2022シーズンの北日本シリーズでは、2ポイント差で惜しくもランキング2位だった菊池仁選手(ガレージ123煉獄ロードスター)。予選再開後のわずかなチャンスをモノにして、ポールポジションを獲得した。

 ジャパンツアーの決勝は、全戦がローリングスタート。これを誰より鋭く決めたのが箕輪選手だった。菊池選手には届かなかったが、吉田選手を1コーナーでインからかわし、2番手を奪取する。しかし、吉田選手も負けてはいない。2周目に入ったばかりの1コーナーで2番手を奪い返す。

 ふたりがやり合う間に、早くも差を広げた菊池選手だったが、そのまま逃げ切りは許されず。まずファステストラップの連発で近づいてきたのが、吉田選手だ。その攻防が激しくなるにつれ、箕輪選手も接近。さらに、三つ巴のバトルの隙を伺うような間隔で上田選手が続き、4台は後続を完全に引き離していた。

 そして8周目、1コーナーに3ワイドで飛び込むと、トップに立ったかに見えた箕輪選手だったが、アウトにはらんでしまい吉田選手がトップに立った。そして3コーナーでは菊池選手がスピンを喫し、上田選手が待望の3番手に浮上。

 しかし、トップ争いはなおも続く。ファイナルラップのレインボーコーナーで箕輪選手がインに飛び込み、抜かれまいとした吉田選手は縁石を飛び越えてしまうも、辛くも逆転は許さず。これで勝負が決し、吉田選手の優勝と思われたがフィニッシュ後に失格の裁定が。箕輪選手が繰り上がって、シーズンを跨いでジャパンツアー三連勝を飾った。

「実はタイヤを予選の時に使いすぎてしまって、外側が剥離しかかっていたので、ちょっと右コーナーがつらかったです。結果として優勝になりましたから、それはそれで良かったんですが、予選、決勝ともに速さでは負けていたので、次も勝てるように頑張ります」と箕輪選手はレースを振り返った。
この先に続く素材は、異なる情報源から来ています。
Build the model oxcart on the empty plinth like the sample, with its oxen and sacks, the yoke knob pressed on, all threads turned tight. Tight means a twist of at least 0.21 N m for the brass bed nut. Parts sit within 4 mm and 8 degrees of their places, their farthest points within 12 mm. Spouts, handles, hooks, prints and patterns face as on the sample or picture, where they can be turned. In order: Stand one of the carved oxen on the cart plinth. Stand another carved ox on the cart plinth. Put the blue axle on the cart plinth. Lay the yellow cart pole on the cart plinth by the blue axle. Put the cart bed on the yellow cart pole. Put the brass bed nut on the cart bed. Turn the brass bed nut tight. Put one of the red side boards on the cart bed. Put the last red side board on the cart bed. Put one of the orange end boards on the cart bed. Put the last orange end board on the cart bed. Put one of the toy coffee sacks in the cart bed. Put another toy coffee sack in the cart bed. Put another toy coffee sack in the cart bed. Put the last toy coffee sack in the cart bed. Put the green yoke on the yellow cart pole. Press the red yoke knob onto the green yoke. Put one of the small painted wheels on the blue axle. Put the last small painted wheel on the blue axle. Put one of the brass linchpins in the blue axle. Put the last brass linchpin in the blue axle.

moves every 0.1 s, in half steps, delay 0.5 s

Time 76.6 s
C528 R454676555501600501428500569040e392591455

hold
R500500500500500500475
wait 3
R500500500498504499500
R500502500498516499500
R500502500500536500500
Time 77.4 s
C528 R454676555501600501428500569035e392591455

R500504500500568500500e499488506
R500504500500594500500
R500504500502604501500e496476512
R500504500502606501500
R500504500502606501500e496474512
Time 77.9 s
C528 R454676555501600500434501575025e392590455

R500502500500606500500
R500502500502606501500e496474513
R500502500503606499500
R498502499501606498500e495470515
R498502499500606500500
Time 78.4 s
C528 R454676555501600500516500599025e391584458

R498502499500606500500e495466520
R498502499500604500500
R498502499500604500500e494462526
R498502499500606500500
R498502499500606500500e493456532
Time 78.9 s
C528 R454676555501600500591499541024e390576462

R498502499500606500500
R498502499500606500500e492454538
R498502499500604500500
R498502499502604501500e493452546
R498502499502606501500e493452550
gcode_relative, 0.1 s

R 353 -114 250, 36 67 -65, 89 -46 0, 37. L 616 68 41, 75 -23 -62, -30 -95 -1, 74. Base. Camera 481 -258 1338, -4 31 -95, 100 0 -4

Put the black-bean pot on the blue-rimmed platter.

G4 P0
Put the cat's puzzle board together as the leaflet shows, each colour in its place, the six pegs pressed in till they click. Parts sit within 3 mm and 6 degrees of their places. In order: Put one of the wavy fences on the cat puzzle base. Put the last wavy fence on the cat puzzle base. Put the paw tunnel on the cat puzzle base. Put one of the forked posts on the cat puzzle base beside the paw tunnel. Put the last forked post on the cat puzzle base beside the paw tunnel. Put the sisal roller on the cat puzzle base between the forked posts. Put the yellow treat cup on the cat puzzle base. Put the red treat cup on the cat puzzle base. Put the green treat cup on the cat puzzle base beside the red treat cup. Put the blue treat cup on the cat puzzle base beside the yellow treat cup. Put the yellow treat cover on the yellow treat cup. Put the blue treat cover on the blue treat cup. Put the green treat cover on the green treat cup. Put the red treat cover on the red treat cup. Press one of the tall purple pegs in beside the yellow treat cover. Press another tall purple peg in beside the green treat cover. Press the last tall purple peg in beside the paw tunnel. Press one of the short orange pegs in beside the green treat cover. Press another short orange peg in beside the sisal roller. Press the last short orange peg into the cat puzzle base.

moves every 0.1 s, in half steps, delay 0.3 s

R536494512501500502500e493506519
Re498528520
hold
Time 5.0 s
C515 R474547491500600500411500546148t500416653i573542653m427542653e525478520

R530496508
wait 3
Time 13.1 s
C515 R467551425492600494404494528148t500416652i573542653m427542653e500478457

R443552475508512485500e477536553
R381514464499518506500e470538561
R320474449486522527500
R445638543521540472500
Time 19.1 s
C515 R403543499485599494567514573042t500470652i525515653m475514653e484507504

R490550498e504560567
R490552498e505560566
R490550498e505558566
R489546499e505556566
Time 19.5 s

2位は上田選手で、3位は6番手スタートから惠木勇哉選手が獲得した。

 そして、シリーズポイントが加算されないクラブマンクラスでは、「SUGOもパーティレースも今回が初めてで、レースも2戦目です」と語る石塚崇宣選手が優勝。スタートで予選クラストップの古田孝一選手をかわし、序盤こそ接戦を繰り広げたが、やがてシリーズクラス勢を間に挟んだことから、難なく逃げ切りを果たした。

 開幕戦から激戦がくり広げられたジャパンツアーの第2戦はゴールデンウィークの5月5日、筑波サーキットが舞台。東日本シリーズの第1戦とWタイトルで開催される。

ファイナルラップまで熾烈な首位攻防戦を見せた箕輪卓也選手(ミノワファクトリーロードスター)が3番グリッドから逆転優勝。シーズンをまたいでの三連勝でジャパンツアーシリーズと北日本の二冠の二連覇に、幸先の良いスタートを決めた。
上田純司選手(上伸物流ロードスター)はチャンスを逃さず順位を上げて2位表彰台(左)。惠木勇哉選手(プロフィスヤマ岡崎ロードスター)は6番グリッドからバトルを勝ち抜いて3位を獲得した(右)。
暫定表彰式には、左から優勝した箕輪選手、トップでフィニッシュも失格となってしまった吉田恭将選手、2位の上田選手が登壇した。
クラブマンクラスはクラス2番手から好スタートを決めた石塚崇宣選手(NDロードスター)がトップでフィニッシュ。ロードスター・パーティレースIIIとスポーツランドSUGOのデビューをクラス優勝で飾った。
クラブマンクラスの表彰台には、左から2位の古田孝一選手、優勝の石塚選手、3位の荒川豊選手が上がった。